How do you find the derivative of #xsqrt (1-x)#?

2 Answers
Mar 11, 2018

Answer:

#(2- 3x)/(2 sqrt(1-x))#

Explanation:

The expression is product of two functions in #x#.

Denoting these by #f(x)# and #g(x)#, respectively,

the first is
#f(x) = x#

and the second is
#g(x) = sqrt(1 - x)#

#g(x)# is a compound function (ie ie a function of a function)
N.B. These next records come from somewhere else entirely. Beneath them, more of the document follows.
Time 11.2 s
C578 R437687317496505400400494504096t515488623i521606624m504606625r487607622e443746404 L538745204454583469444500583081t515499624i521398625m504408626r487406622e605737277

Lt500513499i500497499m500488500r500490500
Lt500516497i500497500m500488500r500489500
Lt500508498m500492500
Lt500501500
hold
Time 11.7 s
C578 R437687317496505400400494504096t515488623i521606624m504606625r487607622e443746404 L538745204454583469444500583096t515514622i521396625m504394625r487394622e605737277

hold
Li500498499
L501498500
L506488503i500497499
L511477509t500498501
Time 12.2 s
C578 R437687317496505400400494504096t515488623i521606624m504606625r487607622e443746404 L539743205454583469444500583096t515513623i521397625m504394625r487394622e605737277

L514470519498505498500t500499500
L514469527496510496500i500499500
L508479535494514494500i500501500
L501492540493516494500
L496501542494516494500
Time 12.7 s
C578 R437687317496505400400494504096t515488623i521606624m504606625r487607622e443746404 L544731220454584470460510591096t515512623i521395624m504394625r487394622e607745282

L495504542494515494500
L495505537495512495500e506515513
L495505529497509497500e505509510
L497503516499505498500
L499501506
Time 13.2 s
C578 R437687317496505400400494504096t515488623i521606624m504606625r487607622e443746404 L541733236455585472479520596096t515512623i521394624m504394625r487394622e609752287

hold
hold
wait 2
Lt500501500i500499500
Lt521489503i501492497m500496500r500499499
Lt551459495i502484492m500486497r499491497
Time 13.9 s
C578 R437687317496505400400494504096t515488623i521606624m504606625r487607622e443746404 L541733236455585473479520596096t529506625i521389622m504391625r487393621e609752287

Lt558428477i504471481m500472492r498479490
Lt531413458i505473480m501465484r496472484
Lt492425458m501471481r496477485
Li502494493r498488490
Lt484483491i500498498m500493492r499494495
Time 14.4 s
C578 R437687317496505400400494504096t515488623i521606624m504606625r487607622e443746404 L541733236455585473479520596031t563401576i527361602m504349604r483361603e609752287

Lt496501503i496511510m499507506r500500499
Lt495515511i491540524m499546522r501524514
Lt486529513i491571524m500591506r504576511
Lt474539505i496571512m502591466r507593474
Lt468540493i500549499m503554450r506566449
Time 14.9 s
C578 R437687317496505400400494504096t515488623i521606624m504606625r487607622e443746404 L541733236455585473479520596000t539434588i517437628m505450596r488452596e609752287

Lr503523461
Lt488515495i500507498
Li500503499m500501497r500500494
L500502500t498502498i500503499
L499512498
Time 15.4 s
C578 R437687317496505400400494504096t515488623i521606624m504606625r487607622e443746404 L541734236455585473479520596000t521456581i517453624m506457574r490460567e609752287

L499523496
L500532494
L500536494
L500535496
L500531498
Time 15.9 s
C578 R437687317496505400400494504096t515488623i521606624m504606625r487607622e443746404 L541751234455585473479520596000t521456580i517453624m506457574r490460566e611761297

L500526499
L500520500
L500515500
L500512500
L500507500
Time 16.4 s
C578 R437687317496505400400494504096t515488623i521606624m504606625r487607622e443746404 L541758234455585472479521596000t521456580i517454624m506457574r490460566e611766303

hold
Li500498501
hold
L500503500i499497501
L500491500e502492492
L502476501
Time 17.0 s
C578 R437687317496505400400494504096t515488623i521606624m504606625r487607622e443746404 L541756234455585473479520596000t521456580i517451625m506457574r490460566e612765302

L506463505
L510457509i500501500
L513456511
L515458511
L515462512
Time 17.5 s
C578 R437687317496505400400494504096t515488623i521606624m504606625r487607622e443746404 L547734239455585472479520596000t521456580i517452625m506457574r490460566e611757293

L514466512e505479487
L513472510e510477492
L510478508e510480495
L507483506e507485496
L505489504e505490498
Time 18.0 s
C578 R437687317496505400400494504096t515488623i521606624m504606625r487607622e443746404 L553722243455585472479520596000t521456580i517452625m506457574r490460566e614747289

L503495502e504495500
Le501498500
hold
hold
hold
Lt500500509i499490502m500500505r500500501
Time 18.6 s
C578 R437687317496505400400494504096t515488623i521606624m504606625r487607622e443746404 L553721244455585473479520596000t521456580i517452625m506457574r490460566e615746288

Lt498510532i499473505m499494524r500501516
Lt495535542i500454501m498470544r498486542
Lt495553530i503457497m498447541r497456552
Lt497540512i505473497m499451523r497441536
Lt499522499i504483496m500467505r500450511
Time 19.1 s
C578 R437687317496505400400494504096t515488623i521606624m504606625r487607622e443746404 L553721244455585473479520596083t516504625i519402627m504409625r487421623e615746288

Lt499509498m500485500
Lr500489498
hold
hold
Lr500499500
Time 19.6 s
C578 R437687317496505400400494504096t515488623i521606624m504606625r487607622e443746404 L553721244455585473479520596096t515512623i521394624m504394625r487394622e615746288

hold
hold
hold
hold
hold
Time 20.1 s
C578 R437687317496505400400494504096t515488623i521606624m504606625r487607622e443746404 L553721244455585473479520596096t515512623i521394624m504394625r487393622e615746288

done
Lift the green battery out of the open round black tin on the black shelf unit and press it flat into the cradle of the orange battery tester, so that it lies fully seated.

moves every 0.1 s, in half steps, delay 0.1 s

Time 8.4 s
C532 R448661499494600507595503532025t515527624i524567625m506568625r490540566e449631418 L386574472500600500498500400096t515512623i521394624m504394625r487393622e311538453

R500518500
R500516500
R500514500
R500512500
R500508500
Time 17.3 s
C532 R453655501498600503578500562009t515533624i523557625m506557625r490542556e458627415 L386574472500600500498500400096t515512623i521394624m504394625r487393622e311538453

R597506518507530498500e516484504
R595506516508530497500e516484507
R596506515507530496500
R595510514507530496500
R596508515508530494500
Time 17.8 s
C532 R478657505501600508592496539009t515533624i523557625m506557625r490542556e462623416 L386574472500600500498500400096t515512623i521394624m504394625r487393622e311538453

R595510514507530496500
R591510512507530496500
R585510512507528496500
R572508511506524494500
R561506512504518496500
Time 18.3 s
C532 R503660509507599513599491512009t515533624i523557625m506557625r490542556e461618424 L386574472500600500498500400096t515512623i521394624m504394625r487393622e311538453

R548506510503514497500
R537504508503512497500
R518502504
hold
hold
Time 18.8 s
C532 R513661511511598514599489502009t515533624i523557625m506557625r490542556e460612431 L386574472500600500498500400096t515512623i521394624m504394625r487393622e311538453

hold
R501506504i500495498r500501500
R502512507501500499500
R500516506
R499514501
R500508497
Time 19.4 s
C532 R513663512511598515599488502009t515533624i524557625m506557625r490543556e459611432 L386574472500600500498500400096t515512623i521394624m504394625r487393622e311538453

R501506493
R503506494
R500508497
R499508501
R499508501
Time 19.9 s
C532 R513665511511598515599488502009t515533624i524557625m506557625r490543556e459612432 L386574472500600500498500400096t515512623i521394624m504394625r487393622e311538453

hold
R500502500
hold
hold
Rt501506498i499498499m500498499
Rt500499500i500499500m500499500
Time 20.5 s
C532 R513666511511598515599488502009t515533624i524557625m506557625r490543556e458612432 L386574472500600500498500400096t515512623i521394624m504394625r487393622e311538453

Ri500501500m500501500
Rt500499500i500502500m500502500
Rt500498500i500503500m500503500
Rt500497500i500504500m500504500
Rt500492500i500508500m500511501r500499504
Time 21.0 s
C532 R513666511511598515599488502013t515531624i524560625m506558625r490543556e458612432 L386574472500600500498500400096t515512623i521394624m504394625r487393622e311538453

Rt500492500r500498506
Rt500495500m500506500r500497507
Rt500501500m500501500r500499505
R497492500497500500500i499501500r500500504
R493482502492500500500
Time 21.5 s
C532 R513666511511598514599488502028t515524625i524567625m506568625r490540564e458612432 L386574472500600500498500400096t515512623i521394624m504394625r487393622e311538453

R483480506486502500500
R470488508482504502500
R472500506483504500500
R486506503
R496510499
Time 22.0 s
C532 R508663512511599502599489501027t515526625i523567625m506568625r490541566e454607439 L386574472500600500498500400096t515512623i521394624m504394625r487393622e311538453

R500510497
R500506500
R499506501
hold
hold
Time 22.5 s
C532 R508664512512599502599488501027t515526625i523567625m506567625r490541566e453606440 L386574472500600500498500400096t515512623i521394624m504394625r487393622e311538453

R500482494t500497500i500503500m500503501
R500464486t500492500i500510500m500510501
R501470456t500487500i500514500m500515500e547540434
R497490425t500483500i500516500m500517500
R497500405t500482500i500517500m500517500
The derivative of the expression is

#f'(x)g(x) + f(x)g'(x)#

The derivative of the first function is straightforward
#f'(x) = 1#

The derivative of the second is trickier because it is a compound function. This requires the chain rule. The outer function is the square root function, and the inner function is the polynomial #(1 - x)#

writing the compound function as
#h(j(x))# (#h# of #j# of #x#), the derivative is

#h'(j(x))j'(x)#

That is, the derivative of the outer function evaluated at the inner function times the derivative of the inner function

It makes things simpler to rewrite #g(x)# using index notation, that is

#g(x) = (1 - x)^(1/2)#

Evaluating the outer function is the straightforward application of the rules of polynomial differentiation applied to its index, that is

#h'(j(x)) = 1/2(1-x)^(1/2 - 1) = 1/2(1-x)^(-1/2)#

And the derivative of the inner function is
#j'(x) = -1#

So the derivative of the compound function #g(x)# is

#g'(x) = h'(j(x))j'(x) = 1/2(1-x)^(-1/2)(-1)#
#= -1/2 (1 - x )^(-1/2)#

Or, if you prefer, reverting to the square root notation and noting the negative index

#g'(x) = - 1/(2 sqrt(1-x))#

So the overall derivative is

#f'(x)g(x) + f(x)g'(x)#

#= (1)(1 - x)^(1/2)+ (x)(-1/2 (1 - x )^(-1/2))#

#= sqrt(1-x) - x/(2 sqrt(1-x))#

#= (2(1-x))/(2 sqrt(1-x)) - x/(2 sqrt(1-x))#

#= (2- 2x- x)/(2 sqrt(1-x))#

#= (2- 3x)/(2 sqrt(1-x))#

Mar 11, 2018

Answer:

#(2-3x)/(2sqrt(1-x)#

Explanation:

#color(red)(d/(dx)(u*v)=u*(dv)/(dx)+v*(du)/(dx))#
and,#d/(dx)(sqrt(1-x))=d/(dx)(1-x)^(1/2)=1/2*(1-x)^(-1/2)=1/2*1/sqrt(1-x)#
#y=x*sqrt(1-x)#
#=>(dy)/(dx)=x*d/(dx)(sqrt(1-x))+sqrt(1-x)*d/(dx)(x)#
#=>(dy)/(dx)=x*1/(2sqrt(1-x))(-1)+sqrt(1-x)*1#
#=(-x)/(2sqrt(1-x))+sqrt(1-x)=(-x+2(1-x))/(2sqrt(1-x)#
#=(-x+2-2x)/(2sqrt(1-x))=(2-3x)/(2sqrt(1-x)#